А когда над Лигницем опустился вечер, из ворот госпиталя выехала крытая машина. Никто не видел, как она была загружена, как трое солдат с лопатами и фонарем сели в кузов. Выбравшись за черту города, машина свернула на грунтовую дорогу и остановилась у небольшой высотки. Здесь уже был готов ров, напоминающий несколько увеличенный в поперечнике окоп.
Трое солдат и водитель вынули из машины пять мешкообразных тел и осторожно положили их в ров, с самого края, одно на другое. Затем взяли лопаты и присыпали их чуть-чуть землей.
— Бумажка где? — спросил один из них, спустившийся на дно рва.
— Тут, — прозвучало сверху. — На!
Он положил бумажку на землю.

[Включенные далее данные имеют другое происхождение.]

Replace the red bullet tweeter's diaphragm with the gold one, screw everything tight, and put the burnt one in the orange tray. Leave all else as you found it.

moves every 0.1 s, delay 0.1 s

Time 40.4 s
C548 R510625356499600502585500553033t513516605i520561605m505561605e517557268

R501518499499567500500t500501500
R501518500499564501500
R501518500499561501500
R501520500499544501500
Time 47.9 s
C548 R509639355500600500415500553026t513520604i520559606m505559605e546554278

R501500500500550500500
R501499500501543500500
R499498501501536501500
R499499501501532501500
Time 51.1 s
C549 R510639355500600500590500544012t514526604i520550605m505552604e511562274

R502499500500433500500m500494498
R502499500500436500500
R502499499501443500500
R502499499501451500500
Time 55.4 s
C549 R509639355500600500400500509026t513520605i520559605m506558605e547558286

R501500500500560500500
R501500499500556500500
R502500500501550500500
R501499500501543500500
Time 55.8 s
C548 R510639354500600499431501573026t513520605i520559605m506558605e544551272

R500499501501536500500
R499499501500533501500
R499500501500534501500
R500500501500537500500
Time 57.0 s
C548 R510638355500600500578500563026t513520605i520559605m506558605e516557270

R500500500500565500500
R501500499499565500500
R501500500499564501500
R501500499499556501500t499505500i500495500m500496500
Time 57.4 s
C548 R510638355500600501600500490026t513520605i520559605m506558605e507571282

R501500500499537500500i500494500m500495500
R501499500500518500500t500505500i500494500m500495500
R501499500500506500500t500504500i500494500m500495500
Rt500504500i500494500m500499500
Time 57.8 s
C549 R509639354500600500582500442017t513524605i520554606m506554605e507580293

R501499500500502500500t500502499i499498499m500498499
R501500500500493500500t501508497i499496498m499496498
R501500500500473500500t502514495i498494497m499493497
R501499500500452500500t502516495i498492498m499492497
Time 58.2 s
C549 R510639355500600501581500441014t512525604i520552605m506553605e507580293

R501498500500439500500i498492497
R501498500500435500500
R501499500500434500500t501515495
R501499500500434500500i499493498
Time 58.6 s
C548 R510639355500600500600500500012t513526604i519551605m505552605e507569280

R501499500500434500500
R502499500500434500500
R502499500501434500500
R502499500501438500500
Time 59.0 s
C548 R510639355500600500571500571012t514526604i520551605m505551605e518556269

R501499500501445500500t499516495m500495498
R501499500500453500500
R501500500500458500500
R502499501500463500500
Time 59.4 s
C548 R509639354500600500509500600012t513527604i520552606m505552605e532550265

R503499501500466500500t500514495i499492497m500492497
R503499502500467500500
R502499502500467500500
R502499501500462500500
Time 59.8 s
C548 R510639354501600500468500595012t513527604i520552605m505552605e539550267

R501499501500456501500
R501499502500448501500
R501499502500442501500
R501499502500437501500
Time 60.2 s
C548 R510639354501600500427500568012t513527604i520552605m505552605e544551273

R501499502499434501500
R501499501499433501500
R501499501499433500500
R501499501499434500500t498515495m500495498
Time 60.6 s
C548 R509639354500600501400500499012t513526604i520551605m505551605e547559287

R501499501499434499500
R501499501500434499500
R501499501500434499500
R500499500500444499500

Потом покопался вокруг, нашел камешек и придавил им бумажку:
— Фонарь подайте-ка, проверю.
Ему опустили фонарь. Солдат рукой подровнял землю, присыпав торчащие из нее волосы, и еще раз перечитал бумажку: «4.03.45 г. Похоронены к-цы Хомутов, Анжибеков, Свирлин, с-т Савинков, мл. сержант Сойкин. Место свободно».
— Кажись, все верно. Подсобите подняться.
Солдат вылез из рва, и все молча закурили. Затоптав сапогами окурки, пошли к машине.
— Небось на сегодня всё.
— Посмотрим. До утра-то еще вон сколько!..
Мне все хотелось сказать ей, что я свободен до утра. Но я видел ее усталое лицо и помимо воли поглядывал на руку. Десять часов. Двадцать минут одиннадцатого. Без десяти одиннадцать. Пятнадцать минут двенадцатого. Двадцать пять…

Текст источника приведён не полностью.